PELATIHAN PENINGKATAN KAPASITAS PENGURUS LPMN SE-KABUPATEN PASAMAN BARAT

  • Des 10, 2019
  • Posting by Admin
  • Editor by Handoko

...

Pelatihan peningkatan kapasitas pengurus LPMN se-Kabupaten Pasaman Barat dibuka resmi oleh H. Yulianto, Bupati Pasaman Barat yang bertempat di Aula Gedung Pertemuan Nagari Lingkuang Aua. Dalam acara pelatihan LPMN H. Yulianto menyampaikan, Lembaga Kemasyarakatan Nagari merupakan wadah partisipasi masyarakat Nagari sebagai mitra pemerintah Nagari. Lembaga kemasyarakatan Nagari bertugas melakukan pemberdayaan masyarakat Nagari, ikut serta merencanakan dan melaksanakan pembangunan, serta meningkatkan pelayanan masyarakat Desa.
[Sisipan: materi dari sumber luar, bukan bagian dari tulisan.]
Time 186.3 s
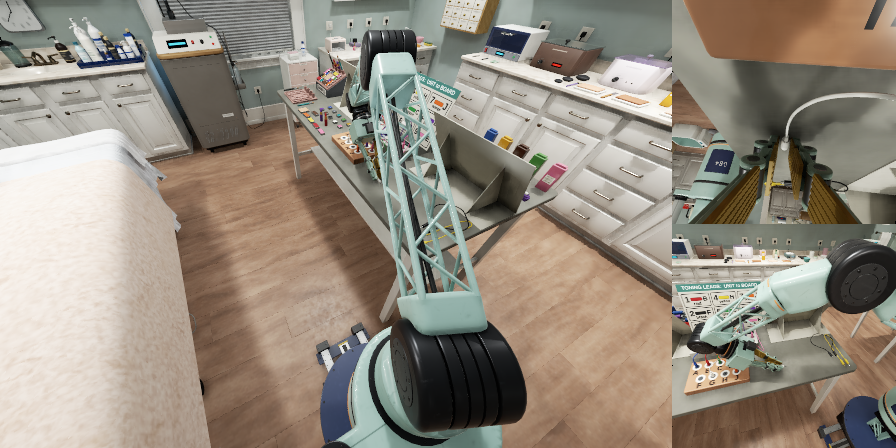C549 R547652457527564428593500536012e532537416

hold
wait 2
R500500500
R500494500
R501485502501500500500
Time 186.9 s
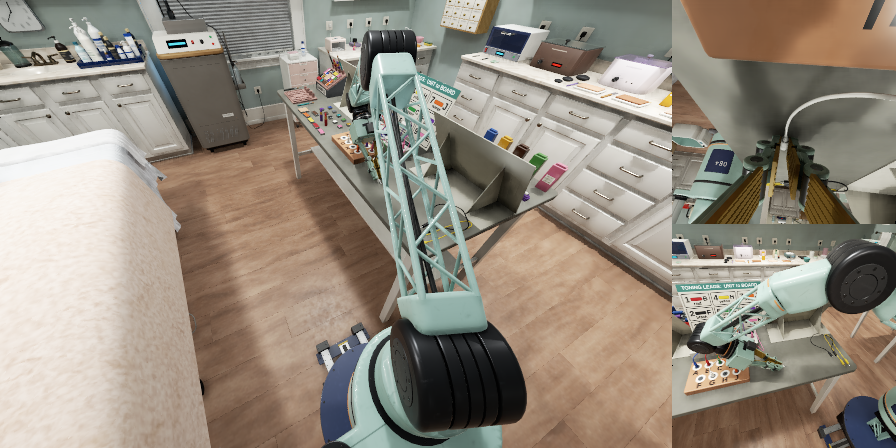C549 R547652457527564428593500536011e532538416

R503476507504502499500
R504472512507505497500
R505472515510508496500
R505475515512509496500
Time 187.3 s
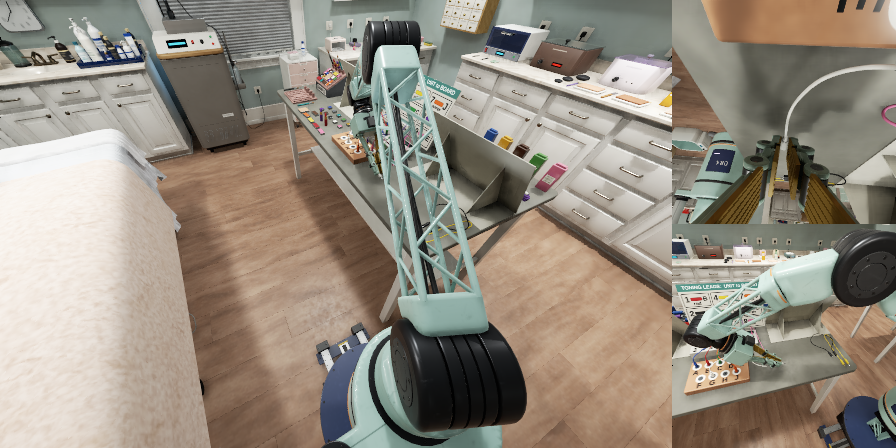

Melihat peran strategis lembaga kemasyarakatan Nagari terutama lembaga pemberdayaan masyarakat Nagari (LPMN) dan sesuai amanat Pasal 13 ayat (3) dalam Permendagri Nomor 18 Tahun 2018 tentang lembaga kemasyarakat desa dan lembaga adat desa bahwa pemerintah kabupaten berkewajiban untuk melakukan pembinaan dan pengawasan terhadap pembentukan, pemberdayaan dan pendayagunaan LKD dan LAD sebagai mitra pemerintah desa diwilayahnya.

Selanjutnya pelatihan LPMN dibuka oleh Irwandi Walis selaku Sekertaris DPD Asosiasi LPM Provinsi Sumatera Barat. Dalam kesempatan tersebut Irwandi Walis melihat kedudukan, kewenangan dan keuangan Nagari yang semakin kuat maka penyelengaraan pemerintah Nagari diharapkan lebih akuntabel yang didukung dengan sistem pengawasan dan keseimbangan antara pemerintah Nagari dan Lembaga Nagari. Didalam Pasal 94 Undang-Undang Nomor 6 Tahun 2014 tentang desa, desa atau Nagari juga diharapkan membentuk dan mendayagunakan Lembaga Kemasyarakatan Nagari yang ada untuk membantu pelaksanaan fungsi penyelengaraan pemerintah nagari, pelaksanaan pembangunan nagari, pembinaan kemasyarakatan nagari dan pemberdayaan masyarakat nagari.

...

Selanjutnya Kepala Dinas Pemberdayaan Masyarakat dan Nagari memaparkan pada tahun 2019 Dana Desa di Kabupaten Pasaman Barat adalah sebesar Rp. 47.238.491.000,-, sedangkan Alokasi Dana Nagari berjumlah Rp. 68.487.182.399,- ditambah bagi hasil pajak Nagari sebesar Rp. 3.694.670.176,- sehingga total dana dikelola oleh Nagari Tahun 2019 adalah sebesar Rp. 119.420.343.575,-. Dari kebijakan anggaran yang cukup besar baik berupa dana desa maupun alokasi dana nagari harapannya Lembaga Pemberdayaan Masyarakat Nagari ikut serta dalam perencanaan pembangunan, pelaksanaan pembangunan dan pengawasan pembangunan.